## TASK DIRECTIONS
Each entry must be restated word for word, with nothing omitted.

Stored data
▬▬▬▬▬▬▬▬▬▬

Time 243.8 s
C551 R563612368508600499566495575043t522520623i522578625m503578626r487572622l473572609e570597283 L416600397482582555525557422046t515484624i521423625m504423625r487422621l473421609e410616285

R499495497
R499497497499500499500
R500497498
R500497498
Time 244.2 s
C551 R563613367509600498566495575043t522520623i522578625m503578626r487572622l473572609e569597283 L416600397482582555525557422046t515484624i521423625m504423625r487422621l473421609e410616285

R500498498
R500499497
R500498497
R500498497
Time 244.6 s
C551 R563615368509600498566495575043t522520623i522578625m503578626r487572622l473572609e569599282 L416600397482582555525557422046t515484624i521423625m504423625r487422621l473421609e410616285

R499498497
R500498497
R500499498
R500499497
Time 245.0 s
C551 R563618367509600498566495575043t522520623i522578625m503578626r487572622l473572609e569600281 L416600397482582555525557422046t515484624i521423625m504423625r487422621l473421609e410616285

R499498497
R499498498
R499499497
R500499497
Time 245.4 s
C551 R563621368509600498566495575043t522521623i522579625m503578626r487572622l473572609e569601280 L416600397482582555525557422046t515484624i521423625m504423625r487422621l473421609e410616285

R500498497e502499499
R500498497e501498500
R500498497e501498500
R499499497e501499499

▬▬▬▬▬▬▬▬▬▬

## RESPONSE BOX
Time 243.8 s
C551 R563612368508600499566495575043t522520623i522578625m503578626r487572622l473572609e570597283 L416600397482582555525557422046t515484624i521423625m504423625r487422621l473421609e410616285

R499495497
R499497497499500499500
R500497498
R500497498
Time 244.2 s
C551 R563613367509600498566495575043t522520623i522578625m503578626r487572622l473572609e569597283 L416600397482582555525557422046t515484624i521423625m504423625r487422621l473421609e410616285

R500498498
R500499497
R500498497
R500498497
Time 244.6 s
C551 R563615368509600498566495575043t522520623i522578625m503578626r487572622l473572609e569599282 L416600397482582555525557422046t515484624i521423625m504423625r487422621l473421609e410616285

R499498497
R500498497
R500499498
R500499497
Time 245.0 s
C551 R563618367509600498566495575043t522520623i522578625m503578626r487572622l473572609e569600281 L416600397482582555525557422046t515484624i521423625m504423625r487422621l473421609e410616285

R499498497
R499498498
R499499497
R500499497
Time 245.4 s
C551 R563621368509600498566495575043t522521623i522579625m503578626r487572622l473572609e569601280 L416600397482582555525557422046t515484624i521423625m504423625r487422621l473421609e410616285

R500498497e502499499
R500498497e501498500
R500498497e501498500
R499499497e501499499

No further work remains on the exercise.